The chimeric molecule
K1K2Pu, comprising the two kringle domains (K1 and K2) of
tissue-type plasminogen activator (t-PA) and the COOH-terminal region with the
serine protease domain (Pu) of
urokinase-type plasminogen activator (
u-PA), was previously shown to have a 5- to 10-fold reduced clearance rate with maintained specific thrombolytic activity, resulting in an increased thrombolytic potency in animal models of venous and arterial
thrombosis. To document the thrombolytic potential of
K1K2Pu, the thrombolytic potency and
fibrin specificity were studied in a combined platelet-rich arterial eversion graft
thrombosis and venous whole
blood clot model in heparinized dogs (100 U/kg bolus and 50 U/kg per h infusion). Dose-response effects of bolus
injections of
K1K2Pu (0.032 to 0.25 mg/kg) were compared with those of recombinant t-PA (rt-PA) and of recombinant single chain
u-PA (rscu-PA) (0.25 to 1.0 mg/kg each) in groups of five or six dogs, each given
heparin with or without the
thromboxane synthase inhibitor/prostaglandin endoperoxide receptor antagonist
ridogrel.
Heparin and
ridogrel in the absence of a
thrombolytic agent did not produce arterial reflow or venous clot lysis in five dogs. Addition of
K1K2Pu, rt-PA or rscu-PA resulted in a dose-dependent induction of arterial reflow and of venous clot lysis in the absence of systemic fibrinolytic activation and
fibrinogen breakdown. Consistent arterial reflow required 0.063 mg/kg of
K1K2Pu and 0.5 mg/kg of rt-PA or of rscu-PA. The thrombolytic potency for venous clot lysis, expressed as percent lysis per mg compound administered per kg
body weight, was (mean +/- SEM) 750 +/- 160 for
K1K2Pu, 68 +/- 17 for rscu-PA (p less than 0.001 vs.

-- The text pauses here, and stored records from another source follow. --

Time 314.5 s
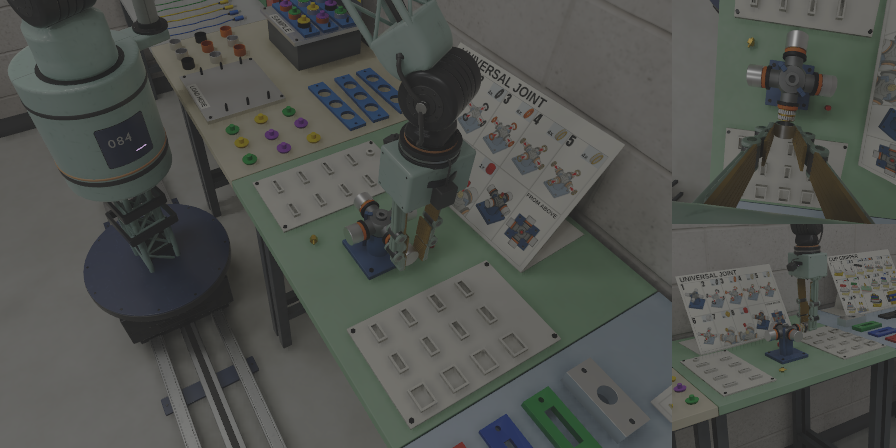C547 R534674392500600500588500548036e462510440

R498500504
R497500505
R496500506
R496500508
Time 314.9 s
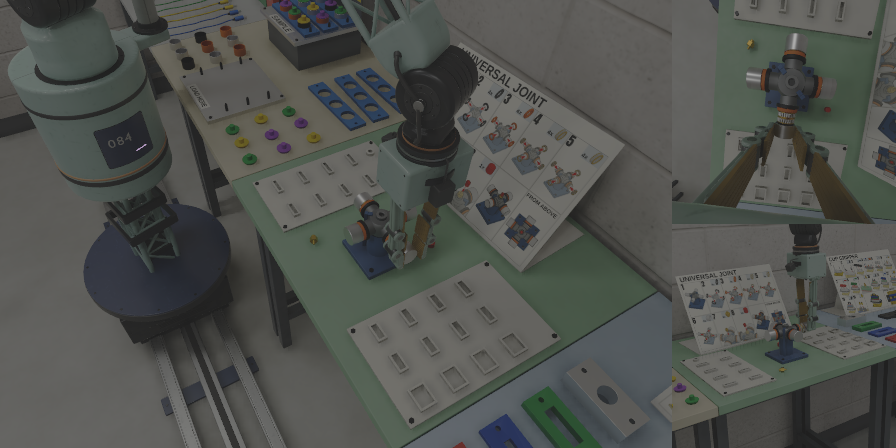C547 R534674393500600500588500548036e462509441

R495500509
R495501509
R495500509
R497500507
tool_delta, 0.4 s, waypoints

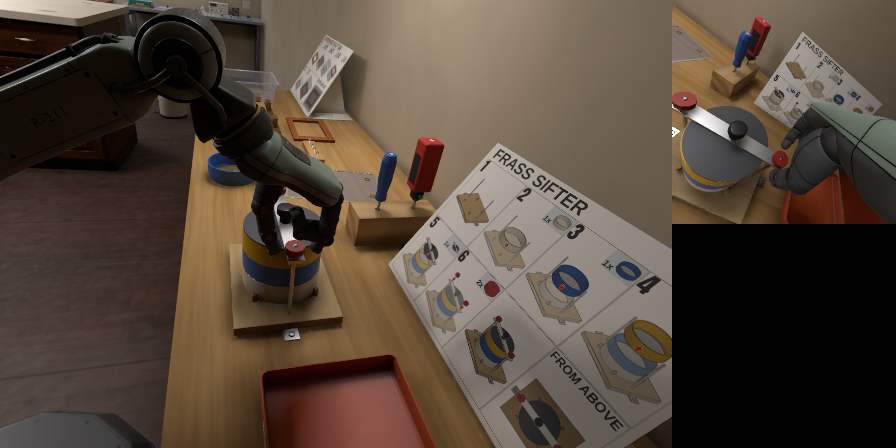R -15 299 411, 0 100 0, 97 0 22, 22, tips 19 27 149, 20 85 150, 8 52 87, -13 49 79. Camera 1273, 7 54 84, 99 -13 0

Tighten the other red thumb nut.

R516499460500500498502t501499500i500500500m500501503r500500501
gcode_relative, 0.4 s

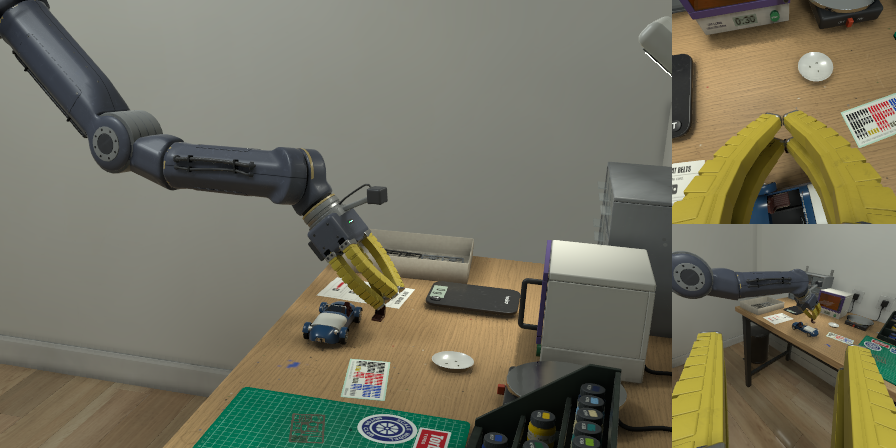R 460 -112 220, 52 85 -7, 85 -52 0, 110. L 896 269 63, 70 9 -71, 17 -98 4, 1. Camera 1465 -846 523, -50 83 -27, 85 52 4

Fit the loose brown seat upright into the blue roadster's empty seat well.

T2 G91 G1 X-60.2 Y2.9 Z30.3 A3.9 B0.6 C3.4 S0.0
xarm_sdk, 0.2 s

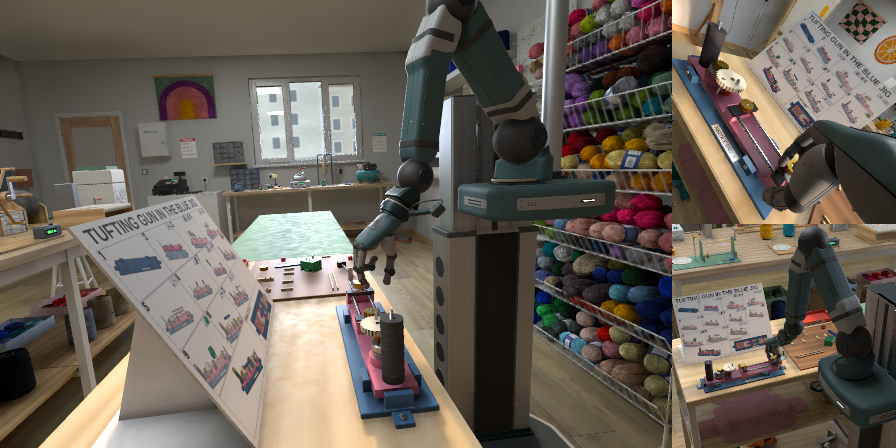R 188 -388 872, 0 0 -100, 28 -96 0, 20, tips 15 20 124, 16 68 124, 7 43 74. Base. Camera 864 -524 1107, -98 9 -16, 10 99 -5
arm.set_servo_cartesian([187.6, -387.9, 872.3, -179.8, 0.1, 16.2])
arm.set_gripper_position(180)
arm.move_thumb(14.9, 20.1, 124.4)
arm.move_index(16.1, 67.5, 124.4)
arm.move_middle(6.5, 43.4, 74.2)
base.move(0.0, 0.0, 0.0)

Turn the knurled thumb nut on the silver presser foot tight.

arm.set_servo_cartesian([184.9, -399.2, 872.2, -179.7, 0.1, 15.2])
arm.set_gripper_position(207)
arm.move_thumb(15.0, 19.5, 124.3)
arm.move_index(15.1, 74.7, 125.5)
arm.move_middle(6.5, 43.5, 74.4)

K1K2Pu) and 110 +/- 29 for rt-PA (p less than 0.001 vs.
K1K2Pu). The plasma clearance rates were significantly lower for
K1K2Pu than for rscu-PA and rt-PA. In the absence of
ridogrel, arterial reflow was significantly slower and was followed by cyclic reocclusion and reflow; however, venous clot lysis was unaffected. Template bleeding times were not significantly altered in the absence but were markedly prolonged in the presence of
ridogrel. These results confirm and establish that, when given as a bolus injection,
K1K2Pu has an approximately 10-fold higher thrombolytic potency for arterial and venous thrombolysis than does rt-PA or rscu-PA. Thrombolysis with
K1K2Pu is obtained in the absence of systemic fibrinolytic activation and
fibrinogen breakdown. These properties suggest that
K1K2Pu offers potential for
thrombolytic therapy by bolus administration in patients with thromboembolic disease.